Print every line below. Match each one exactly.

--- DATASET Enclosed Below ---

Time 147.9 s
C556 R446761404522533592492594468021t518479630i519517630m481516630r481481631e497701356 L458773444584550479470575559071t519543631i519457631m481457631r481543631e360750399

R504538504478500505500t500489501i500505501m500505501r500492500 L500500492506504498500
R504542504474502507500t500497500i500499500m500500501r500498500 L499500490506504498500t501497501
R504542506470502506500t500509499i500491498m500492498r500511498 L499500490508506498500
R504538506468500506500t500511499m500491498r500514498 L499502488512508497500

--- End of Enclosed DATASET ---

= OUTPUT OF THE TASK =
Time 147.9 s
C556 R446761404522533592492594468021t518479630i519517630m481516630r481481631e497701356 L458773444584550479470575559071t519543631i519457631m481457631r481543631e360750399

R504538504478500505500t500489501i500505501m500505501r500492500 L500500492506504498500
R504542504474502507500t500497500i500499500m500500501r500498500 L499500490506504498500t501497501
R504542506470502506500t500509499i500491498m500492498r500511498 L499500490508506498500
R504538506468500506500t500511499m500491498r500514498 L499502488512508497500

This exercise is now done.